On Wednesday, when Donald Trump retweeted three unverified anti-Muslim videos from the leader of a British far-right extremist group, Le Monde was on the case: It posted a debunk of the videos, with context and background.
These quick debunks are just one part of how Le Monde is getting fact-checks out to its readers. It started developing Décodex, a suite of public-facing fact-checking tools, two years ago, and launched it in January as part of Les Décodeurs, the fact-checking section of its website
The response to the new project, coming out amidst the controversial French presidential election campaign, was…not warm. “We had lots of critics — we were called the cops, the police, stuff like that,” said Samuel Laurent, deputy editor of Le Monde and head of Les Décodeurs. “We survived, and now more people are using it and thinking it was a good idea, and understand what we are trying to do. Some think that it maybe wasn’t our role as a newspaper to launch it. But no one else was launching it.”
Today, Décodex allows readers to search a database of around 1,000 websites and social media profiles (up from about 600 at launch in January). Sites are divided into four categories: those that regularly disseminate false information; those that are unreliable (occasionally publishing fake news, not citing sources); satire; and reliable. (The methodology is public, here.) There are also extensions for the Firefox and Chrome browsers, and a Facebook Messenger bot that users can ask to either verify a site or search for information on hoaxes that Le Monde has debunked (so far, about 160 hoaxes spread by more than 5,000 links).
(Translation: Type here a few words related to the info that you want to check (e.g. ‘vegetable garden tax 2017’). If my journalist colleagues at Décodeurs have denied or validated it, I will give you an answer.
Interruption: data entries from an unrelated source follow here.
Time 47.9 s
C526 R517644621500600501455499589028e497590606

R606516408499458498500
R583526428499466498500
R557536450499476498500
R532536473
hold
The garden tax refers to a resilient French hoax that the French government was planning to tax people’s kitchen gardens.)
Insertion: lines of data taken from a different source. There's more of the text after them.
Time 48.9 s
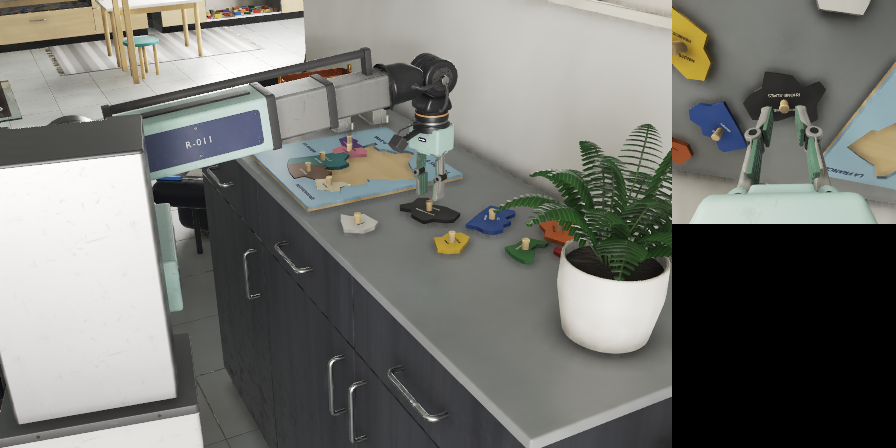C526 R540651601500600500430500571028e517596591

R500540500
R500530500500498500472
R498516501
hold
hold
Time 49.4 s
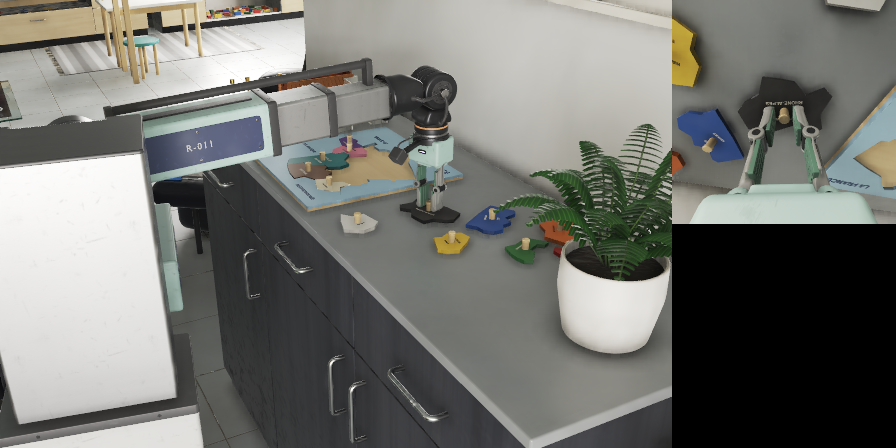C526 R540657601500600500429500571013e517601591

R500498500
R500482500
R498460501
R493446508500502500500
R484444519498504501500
The Firefox extension has over 12,000 users, while the Chrome extension has nearly 27,000 users. Adrien Sénécat, the site’s editor, told me that a “few hundred” people use the Messenger bot each week to find information about a specific site or story: “It’s not massive, but it shows how people are looking for information…a lot of people wonder, if they’re in front of a computer: What is the website, the Facebook page, the Twitter account I am reading right now? We are helping people to answer that.” Readers seem especially confused by satirical sites, even those that fairly explicitly state that they’re satire, Sénécat said — which isn’t that surprising since Décodex found that satirical stories are frequently picked up and re-reported by other sites as fact.
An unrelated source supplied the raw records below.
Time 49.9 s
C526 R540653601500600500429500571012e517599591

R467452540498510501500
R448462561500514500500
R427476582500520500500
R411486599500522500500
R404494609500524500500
The team is starting to amass data to reveal broader trends. In September, Sénécat logged about 1,000 articles and videos disseminating false information in a public database, including: a link to each article or video, whether the entire site it’s on claims to be satire or whether the story itself was supposed to be satire, the piece of information that needed to be fact-checked, the findings of the fact-check, and how many times the original article or video was shared, commented on, or reacted to on Facebook. Sénécat wrote in a blog post:
It’s impossible to know how many readers have viewed them, but it’s an order of magnitude [greater than the number of times false stories were spread by other sites]: these links generated about 4.3 million shares on Facebook, for about 16 million interactions on the social network (shares, likes, and comments). That suggests that this collection generated hundreds of millions, even billions of visits to the sites concerned. Of the 101 stories we identified, three-quarters (74 percent) generated more than 10,000 interactions.
Of the 10 most-shared stories, only two related to politics; most were related to health. The most-shared story, by far, was a story about a Chinese man contracting worms after eating sushi, which Le Monde debunked here.
In addition, the analysis found most sites sharing just one or two pieces of fake news amid real news; for the most part, these sites weren’t solely publishing misinformation. In some of those cases, when Le Monde debunked the stories, it faced backlash, Sénécat told me. “People who spread false information don’t want to be called as such,” he said. “A lot of websites will share false information, and change their story as soon as they are proven wrong, but never correct it. They never tell the reader it was false. What we do is expose this. At some point, it’s up to our readers to wonder…if a website can be trusted or not,” and he thinks part of Décodex’s job is showing the evidence to help readers make the decision.
Moving forward, Sénécat said that the team plans to continue to strengthen the Décodex’s existing features and build up its database of sources. (Rolling out new features isn’t a priority for now.) “We’re also keen to work with other outlets to translate our work in other languages,” he said, noting that a fair amount of the information that Décodex debunks comes from American sites. Laurent said that Le Monde is in discussion with newsrooms in Brazil, Spain, and Denmark about sharing material, as well. (It was also a partner in CrossCheck, the country-wide fact-checking initiative around the French election.)“We know there is a difference between the media making mistakes [versus] when you can show that, in a couple of months, a specific website shared 10 or more [pieces of] false information,” Sénécat said. “We have to continue to show people what is the difference…The Décodex is a proof of concept, and the more we strengthen it, the more we will show to the world that it is possible to do this work.”